Out of scope / non-goals¶
The feature is deliberately scoped to a content-addressed overlay with labels and a three-way merge. The following are explicitly not implemented:
- Materialised real-path mode (backing the mount with actual files on disk) and reflink copy-up. The mount is the in-process virtual overlay only.
- Rename/move detection in merge, and a recursive virtual base for resolving criss-cross histories. The merge is flat and per-path; it does not track that a file moved.
- Whole-file in-memory steps that remain.
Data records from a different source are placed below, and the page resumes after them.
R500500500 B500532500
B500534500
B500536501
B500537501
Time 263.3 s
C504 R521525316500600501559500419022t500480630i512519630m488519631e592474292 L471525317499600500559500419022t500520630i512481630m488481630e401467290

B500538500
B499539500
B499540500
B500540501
The streaming write handle, streamed chunking, and by-reference
copyFilemean a single file no longer has to fit in memory to be written. What still reads a whole file at once:fs.writeFile/readFile(the convenience API hands the entire value across in one call — usecreateWriteStream/ a streaming read for large files), and the merge's content-merge step, which reads each conflicting file in full to reconcile it. - Rich binary or SQLite merge drivers. The merge reports a
kindfor these, but only the text line-level driver actually reconciles content; binary/SQLite drivers are stubbed, not implemented. - CRDT semantics. Concurrency is handled by reject-and-rebase plus explicit merge, not by automatic conflict-free convergence.
- A cross-label sharing UI. Sharing a snapshot between labels is done by pushing the same CA id; there is no higher-level UI for it.